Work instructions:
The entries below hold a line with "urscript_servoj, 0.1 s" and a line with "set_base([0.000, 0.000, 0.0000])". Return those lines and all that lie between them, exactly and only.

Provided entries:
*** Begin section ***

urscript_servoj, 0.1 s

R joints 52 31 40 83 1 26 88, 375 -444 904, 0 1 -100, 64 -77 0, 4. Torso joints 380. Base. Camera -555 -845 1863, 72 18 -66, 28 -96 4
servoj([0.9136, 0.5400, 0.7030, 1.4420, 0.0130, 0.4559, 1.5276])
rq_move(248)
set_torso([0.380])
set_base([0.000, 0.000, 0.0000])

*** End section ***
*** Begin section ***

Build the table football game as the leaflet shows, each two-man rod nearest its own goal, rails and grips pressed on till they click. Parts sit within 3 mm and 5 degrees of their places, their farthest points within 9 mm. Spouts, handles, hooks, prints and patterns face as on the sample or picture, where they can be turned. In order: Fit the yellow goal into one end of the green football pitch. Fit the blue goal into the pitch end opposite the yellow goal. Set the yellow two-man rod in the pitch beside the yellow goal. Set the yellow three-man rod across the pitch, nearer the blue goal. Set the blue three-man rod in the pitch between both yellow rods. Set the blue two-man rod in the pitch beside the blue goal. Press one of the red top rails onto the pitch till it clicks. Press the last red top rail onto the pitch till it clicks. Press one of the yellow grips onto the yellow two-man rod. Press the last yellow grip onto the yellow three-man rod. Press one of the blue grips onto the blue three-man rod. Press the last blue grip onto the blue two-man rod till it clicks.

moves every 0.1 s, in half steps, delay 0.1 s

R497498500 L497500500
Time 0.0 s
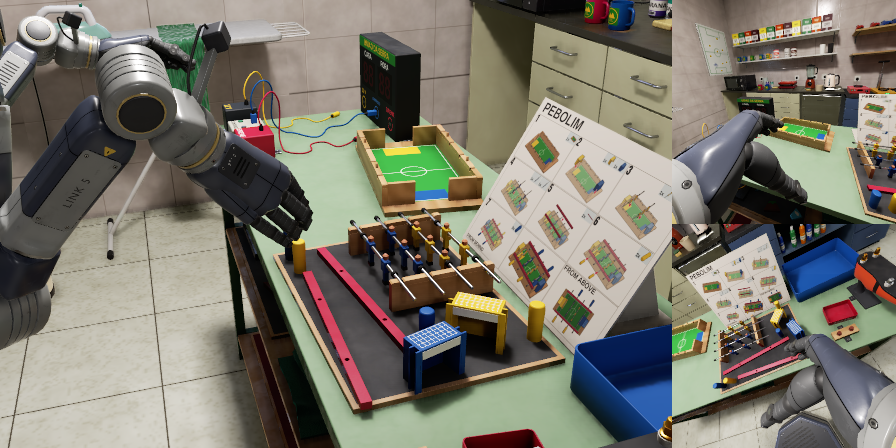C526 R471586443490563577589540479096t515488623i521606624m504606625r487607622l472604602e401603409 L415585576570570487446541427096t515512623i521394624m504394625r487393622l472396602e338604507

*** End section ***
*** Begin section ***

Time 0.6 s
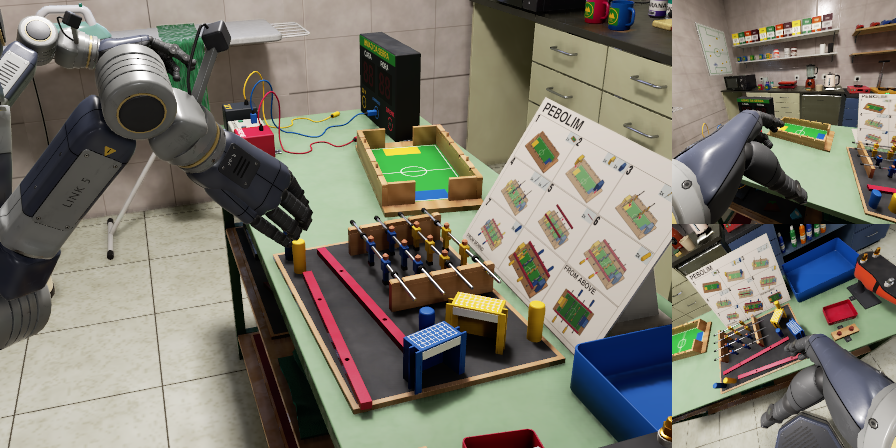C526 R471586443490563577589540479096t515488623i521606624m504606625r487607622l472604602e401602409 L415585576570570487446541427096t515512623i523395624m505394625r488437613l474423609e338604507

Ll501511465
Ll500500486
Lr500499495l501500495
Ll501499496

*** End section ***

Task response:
urscript_servoj, 0.1 s

R joints 52 31 40 83 1 26 88, 375 -444 904, 0 1 -100, 64 -77 0, 4. Torso joints 380. Base. Camera -555 -845 1863, 72 18 -66, 28 -96 4
servoj([0.9136, 0.5400, 0.7030, 1.4420, 0.0130, 0.4559, 1.5276])
rq_move(248)
set_torso([0.380])
set_base([0.000, 0.000, 0.0000])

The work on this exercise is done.